2010-10-11i965: Compute to MRF in the new FS backend.Eric Anholt
This didn't produce a statistically significant performance difference in my demo (n=4) or nexuiz (n=3), but it still seems like a good idea and is recommended by the HW team.
2010-10-11i965: Give the FB write and texture opcodes the info on base MRF, like math.Eric Anholt
2010-10-11i965: Give the math opcodes information on base mrf/mrf len.Eric Anholt
This is progress towards enabling a compute-to-MRF pass.
2010-10-11i965: Move FS backend structures to a header.Eric Anholt
It's time to start splitting some of this up.
2010-10-11i965: Reduce register interference checks for changed FS_OPCODE_DISCARD.Eric Anholt
While I don't know of any performance changes from this (once extra reg available out of 128), it makes the generated asm a lot cleaner looking.
2010-10-11i965: Split FS_OPCODE_DISCARD into two steps.Eric Anholt
Having the single opcode write then read the reg meant that single instruction opcodes had to consider their source regs to interfere with their dest regs.
2010-10-08i965: Initialize member variables.Vinson Lee
Fixes these GCC warnings. brw_wm_fp.c: In function 'search_or_add_const4f': brw_wm_fp.c:92: warning: 'reg.Index2' is used uninitialized in this function brw_wm_fp.c:84: note: 'reg.Index2' was declared here brw_wm_fp.c:92: warning: 'reg.RelAddr2' is used uninitialized in this function brw_wm_fp.c:84: note: 'reg.RelAddr2' was declared here
2010-10-08i965: Silence unused variable warning on non-debug builds.Vinson Lee
Fixes this GCC warning. brw_vs.c: In function 'do_vs_prog': brw_vs.c:46: warning: unused variable 'ctx'
2010-10-08i965: Silence unused variable warning on non-debug builds.Vinson Lee
Fixes this GCC warning. brw_eu_emit.c: In function 'brw_math2': brw_eu_emit.c:1189: warning: unused variable 'intel'
2010-10-08i965: Add register coalescing to the new FS backend.Eric Anholt
Improves performance of my GLSL demo 14.3% (+/- 4%, n=4) by eliminating the moves used in ir_assignment and ir_swizzle handling. Still 16.5% to go to catch up to the Mesa IR backend, presumably because instructions are almost perfectly mis-scheduled now.

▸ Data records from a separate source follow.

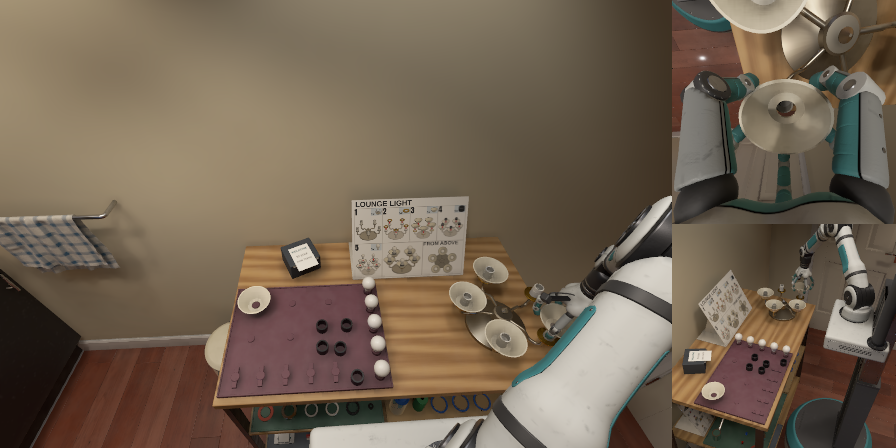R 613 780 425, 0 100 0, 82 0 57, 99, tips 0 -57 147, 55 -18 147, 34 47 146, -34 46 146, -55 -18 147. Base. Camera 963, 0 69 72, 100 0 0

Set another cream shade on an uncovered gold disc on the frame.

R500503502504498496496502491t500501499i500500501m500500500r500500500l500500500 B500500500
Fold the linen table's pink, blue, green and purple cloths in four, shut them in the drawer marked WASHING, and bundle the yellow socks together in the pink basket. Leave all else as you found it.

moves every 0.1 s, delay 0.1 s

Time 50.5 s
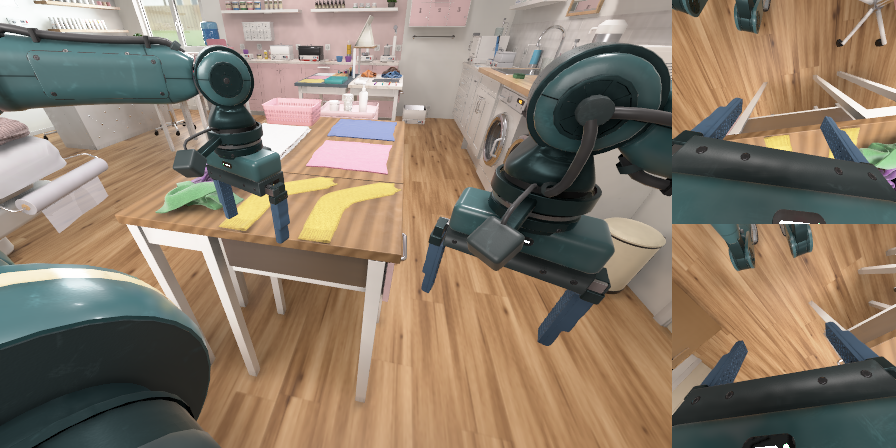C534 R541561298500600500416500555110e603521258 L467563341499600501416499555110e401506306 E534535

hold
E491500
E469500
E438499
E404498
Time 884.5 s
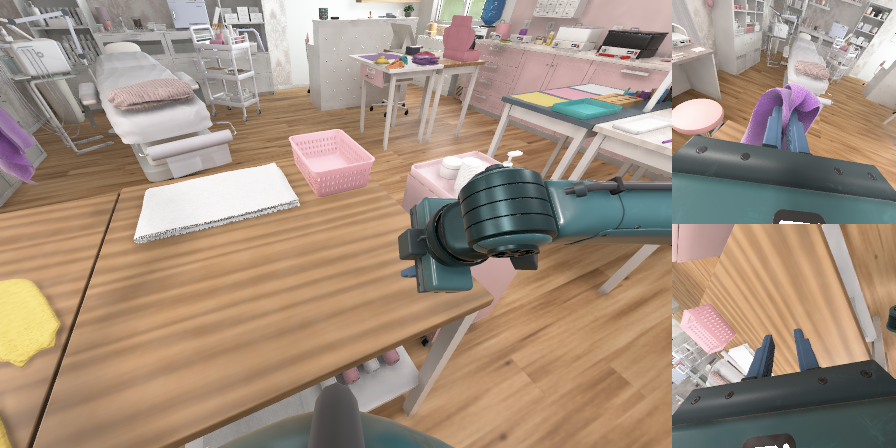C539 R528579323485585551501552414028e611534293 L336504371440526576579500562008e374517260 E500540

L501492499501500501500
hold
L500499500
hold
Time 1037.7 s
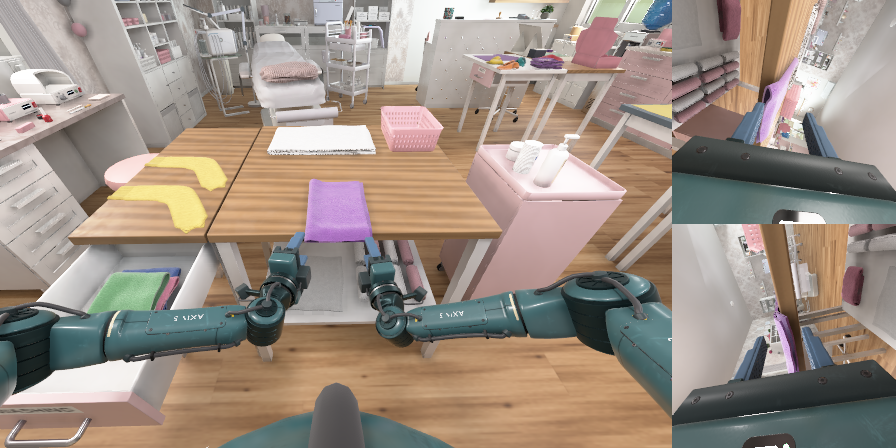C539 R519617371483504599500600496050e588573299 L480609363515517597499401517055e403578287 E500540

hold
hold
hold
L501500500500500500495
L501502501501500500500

2010-10-08i965: Enable attribute swizzling (repositioning) in the gen6 SF.Eric Anholt
We were trying to remap a fully-filled array down to only handing the WM the components it uses. This is called attribute swizzling, and if you don't enable it you just get 1:1 mappings of inputs to outputs. This almost fixes glsl-routing, except for the highest gl_TexCoord[] indices.
2010-10-08i965: Fix new FS gen6 interpolation for sparsely-populated arrays.Eric Anholt
We'd overwrite the same element twice.
2010-10-08i965: Fix gen6 WM push constants updates.Eric Anholt
We would compute a new buffer, but never point the hardware at the new buffer. This partially fixes glsl-routing, as now it get the updated uniform for which attribute to draw.
2010-10-08i965: Handle swizzles in the addition of YUV texture constants.Eric Anholt
If someone happened to land a set in a different swizzle order, we would have assertion failed.
2010-10-08i965: Drop the check for YUV constants in the param list.Eric Anholt
_mesa_add_unnamed_constant() already does that.
2010-10-08i965: Drop the check for duplicate _mesa_add_state_reference.Eric Anholt
_mesa_add_state_reference does that check for us anyway.
2010-10-07i965: Normalize cubemap coordinates like is done in the Mesa IR path.Eric Anholt
Fixes glsl-fs-texturecube-2-*
2010-10-07i965: Disable emitting if () statements on gen6 until we really fix them.Eric Anholt
2010-10-06i965: Fix gen6 pointsize handling to match pre-gen6.Eric Anholt
Fixes point-line-no-cull. Bug #30532
2010-10-06i965: Don't assume that WPOS is always provided on gen6 in the new FS.Eric Anholt
We sensibly only provide it if the FS asks for it. We could actually skip WPOS unless the FS needed WPOS.zw, but that's something for later. Fixes: glsl-texture2d and probably many others.
2010-10-06i965: Add support for gl_FrontFacing on gen6.Eric Anholt
Fixes glsl1-gl_FrontFacing var (2) with new FS.